LEXINGTON, Ky. — Sister Michael Leo Mullaney, a former administrator at St. Joseph Hospital who helped contribute to the enhancement of health care across the state, died Wednesday at the age of 96.
Sister Michael Leo was born in Quincy, Mass. in 1922. In January 1953, she entered the Sisters of Charity of Nazareth and selected her father’s name as her religious name.
She graduated from the Bentley College of Accounting and Finance in Boston and later completed a master’s degree in hospital administration from St. Louis University. In 1966, she was appointed administrator at St. Joseph Hospital.
During her time working at St. Joseph Hospital, Sister Michael Leo liquidated the hospital’s $1 million debt, introduced computerization into the hospital offices, put into practice programs initiated by Medicare and Medicaid, and began plans to expand the hospital and services offered.

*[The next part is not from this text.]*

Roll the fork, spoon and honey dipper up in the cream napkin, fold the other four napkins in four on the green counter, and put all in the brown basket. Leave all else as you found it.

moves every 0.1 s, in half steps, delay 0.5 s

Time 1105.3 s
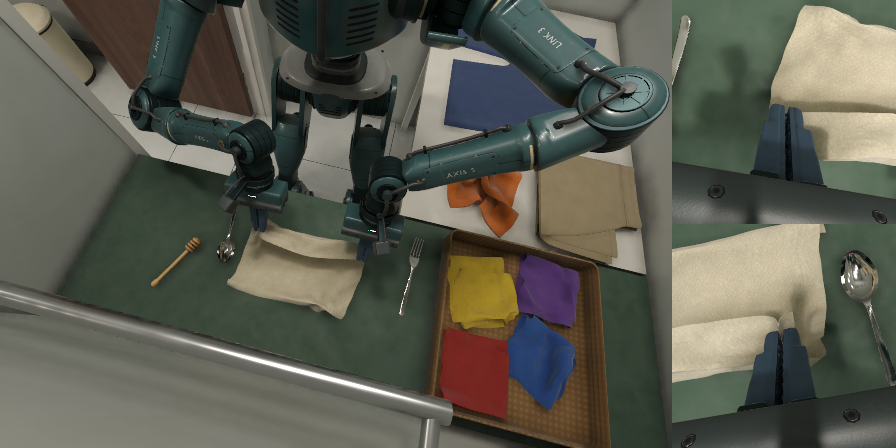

Under Sister Michael Leo, hospital capacity increased from 285 to 468 beds, making St. Joseph Hospital the largest hospital at the time in Central Kentucky. Sister Michael Leo was responsible for top hospital innovations, including the first physician-staffed emergency room and the first cardiac intensive care unit in Central Kentucky, the first balloon angioplasty program in the state, the first hospital helipad in Lexington, and the first computerized tomography (CT) scan equipment in the state.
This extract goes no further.